Mailing address: Department of Laboratory Medicine and Pathology, University of Washington, Seattle, WA, 98195-7470, USA.
Email: ab62@uw.edu
Received: 06 August 2024 / Accepted: 8 August 2024 / Published: 30 September 2024
DOI: 10.31491/APT.2024.09.154
Abstract
The article is an interview with Prof. Stephen C. Bondy, Department of Environmental & Occupational Health and Department of Medicine, University of California, USA, conducted by Alessandro Bitto of the Department of Laboratory Medicine and Pathology, University of Washington, Seattle, WA, USA, on behalf of Aging Pathobiology and Therapeutics.
Stephen C. Bondy, PhD
Stephen Bondy is Professor of Neuroscience at the Center for Occupational and Environmental Health at the University of
California, Irvine. He obtain an M.A. from the University of Cambridge in 1962 and a Ph.D. in biochemistry from the University of
Birmingham. He has held positions at Columbia University, UCLA, University of Colorado, and the National Institute for Environmental
Health Sciences where he was Head of the Neurochemistry Section. The focus of his research concerns the mechanistic processes
underlying the effect of environmental or nutritional agents in altering the rate of brain aging, with an emphasis on the
contribution of inflammatory events to neural aging, and the potential slowing of brain aging by antioxidants and anti-inflammatory
agents such as melatonin. Prof. Stephen Bundy has published more than 400 articles in the field.

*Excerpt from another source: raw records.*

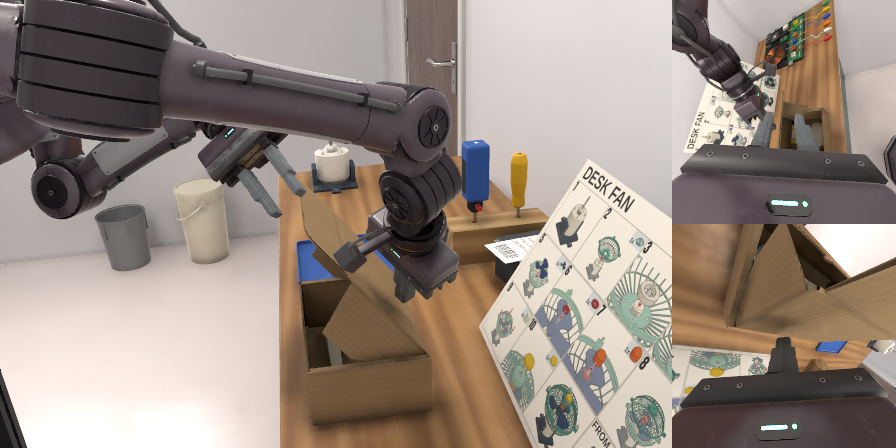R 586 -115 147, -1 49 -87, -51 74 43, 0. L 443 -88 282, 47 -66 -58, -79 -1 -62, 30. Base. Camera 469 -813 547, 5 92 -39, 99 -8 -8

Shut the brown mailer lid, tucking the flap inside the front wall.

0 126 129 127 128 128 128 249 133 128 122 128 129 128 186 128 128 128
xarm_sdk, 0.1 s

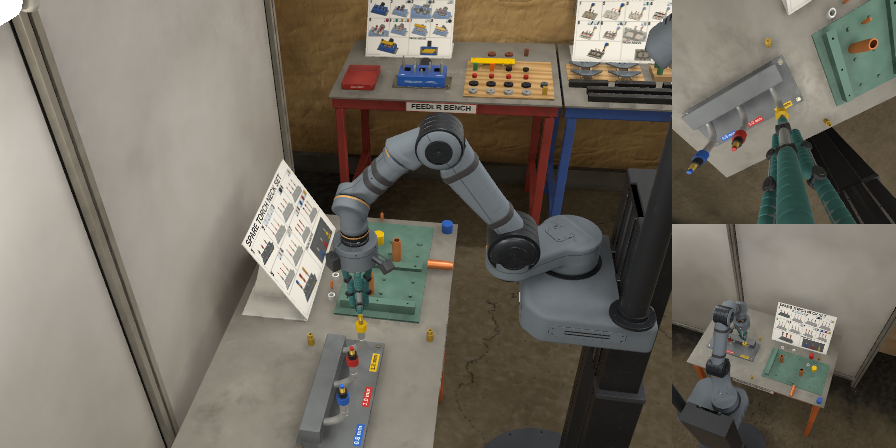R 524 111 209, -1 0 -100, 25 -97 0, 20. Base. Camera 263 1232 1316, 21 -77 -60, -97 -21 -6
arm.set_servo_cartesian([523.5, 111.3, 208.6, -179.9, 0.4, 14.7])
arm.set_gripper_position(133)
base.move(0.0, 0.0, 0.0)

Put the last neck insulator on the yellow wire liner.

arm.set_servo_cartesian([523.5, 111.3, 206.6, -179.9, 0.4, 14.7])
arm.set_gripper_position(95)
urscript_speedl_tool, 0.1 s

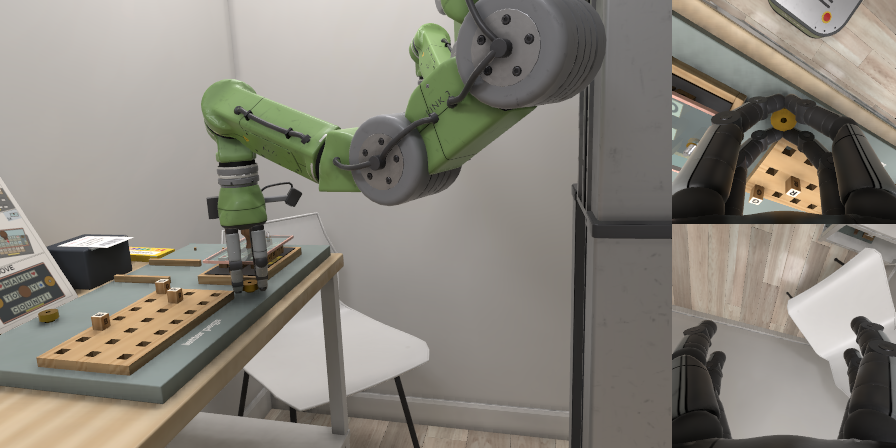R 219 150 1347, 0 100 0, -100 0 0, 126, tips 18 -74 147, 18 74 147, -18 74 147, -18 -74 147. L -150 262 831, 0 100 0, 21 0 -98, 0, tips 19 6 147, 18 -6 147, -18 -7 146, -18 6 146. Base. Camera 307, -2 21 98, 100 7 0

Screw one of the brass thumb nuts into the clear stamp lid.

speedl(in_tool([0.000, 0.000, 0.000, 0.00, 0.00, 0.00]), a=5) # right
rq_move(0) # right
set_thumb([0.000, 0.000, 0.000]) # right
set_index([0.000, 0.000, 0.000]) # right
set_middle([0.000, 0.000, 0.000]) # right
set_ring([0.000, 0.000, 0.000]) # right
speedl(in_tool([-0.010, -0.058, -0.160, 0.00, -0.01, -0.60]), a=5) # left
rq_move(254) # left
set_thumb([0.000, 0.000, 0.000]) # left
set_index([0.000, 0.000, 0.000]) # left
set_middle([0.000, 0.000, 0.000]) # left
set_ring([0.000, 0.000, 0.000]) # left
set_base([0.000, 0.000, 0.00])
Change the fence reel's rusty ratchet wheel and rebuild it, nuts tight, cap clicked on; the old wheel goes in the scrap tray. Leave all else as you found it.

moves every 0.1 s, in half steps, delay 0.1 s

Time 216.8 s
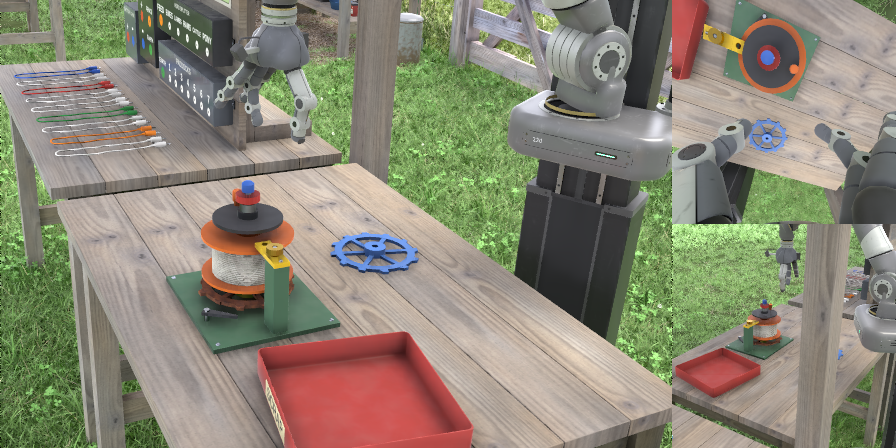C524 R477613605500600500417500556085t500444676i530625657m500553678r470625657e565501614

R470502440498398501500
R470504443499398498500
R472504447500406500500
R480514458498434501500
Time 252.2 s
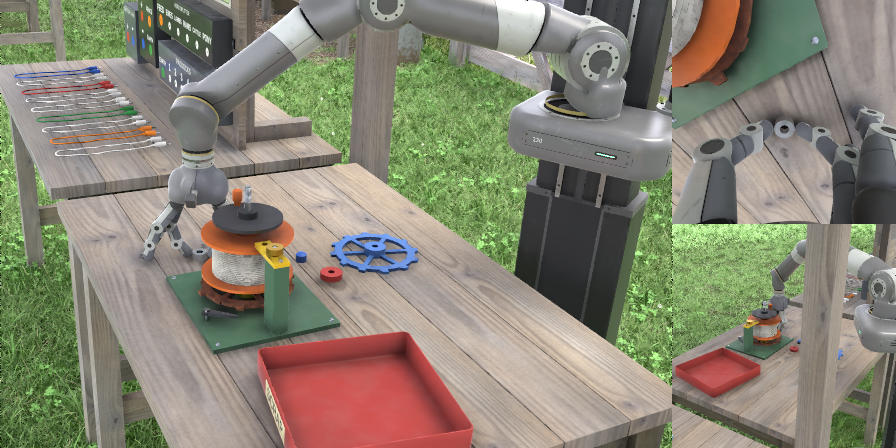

(https://www.faculty.uci.edu/profile/?facultyId=2283)
Alessandro Bitto: Can you give a general introduction to your research direction?
Stephen C. Bondy: I am interested in the fact that most disease states involve misguided enthusiasm by
the immune system, leading to a non-productive and extended inflammatory state. In view of our rapidly aging population and the
fact that age is associated with such a chronic inflammatory condition, the question as to what forms the basis of this unhelpful
response and what can be done to alleviate it need to be addressed.
Alessandro Bitto: Can you tell us about your career path so far? What has been the most interesting stage
of your scientific career?
Stephen C. Bondy: My career has been rather long and in consequence has several facets but it has always
been focused on the central nervous system. As a graduate student I was assigned the job of characterizing brain proteins. The
methodology was rather primitive in those days.
Later my laboratory developed a method of determining levels of free ionic intracellular calcium within cells using a fluorescent
probe. This is usually very low but many toxic agents elevated this to harmful concentrations. We also pioneered the use of a
fluorescent probe (DCFH-DA) that measures reactive oxygen species in tissues. This turns out to be our most widely cited paper. We
then exploited these two methods by applying them to a range of neurotoxic materials. This was subsequently widely adopted by
other laboratories.
When molecular biology arrived, naturally I was interested. One of my graduate students was the first to quantitate cerebral mRNA.
We later demonstrated that the genetic profile of the brain during aging shows increasing expression of inflammatory genes even in
the absence of a provocative immune stimulus. This altered expression of genes with senescence could be blocked in the brain by
dietary melatonin which largely restored the pattern of gene expression to a more youthful configuration.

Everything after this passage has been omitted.